I’ve known about conversational implicature a lot longer than I’ve known Larry. In 1967 I read Grice’s “Logical and Conversation” in mimeograph, shortly after his William James lectures, and I read its precursor “Implication,” section III of “The Causal Theory of Perception”, well before that. And I’ve thought, read, and written about implicature off and on ever since. Nevertheless, I know a lot less about it than Larry does, and that’s not even taking into account everything he has uncovered about what was said on the subject long before Grice, even centuries before. So, now that I’ve betrayed my ignorance, I’ll display my insolence. I’m going to identify the most pervasive and pernicious misconceptions about implicature that I’ve noticed over the years.

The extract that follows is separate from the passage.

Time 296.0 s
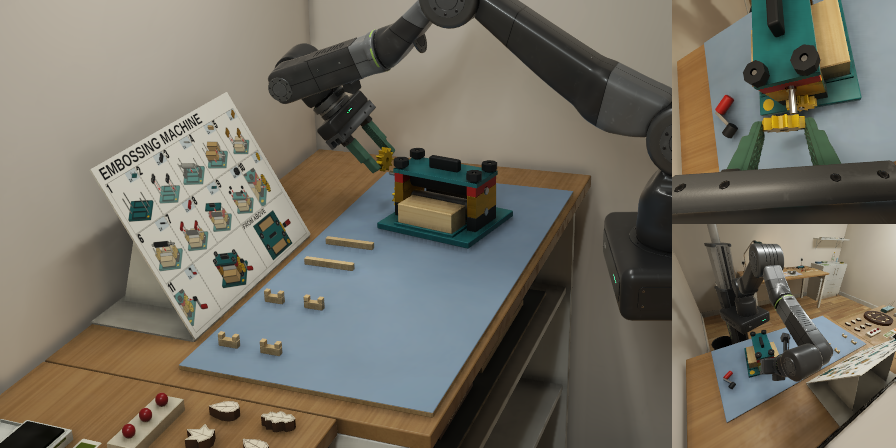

Only the last two or three, I hope, will seem contentious (unless otherwise indicated, by implicature I will always mean conversational implicature). Here’s the list:

1. Sentences have implicatures.
2. Implicatures are inferences.
3. Implicatures can’t be entailments.
4. Gricean maxims apply only to implicatures.
5. For what is implicated to be figured out, what is said must be determined first.
6. All pragmatic implications are implicatures.
7. Implicatures are not part of the truth-conditional contents of utterances.
8. If something is meant but unsaid, it must be implicated.
9. Scalar “implicatures” are implicatures.
10. Conventional “implicatures” are implicatures.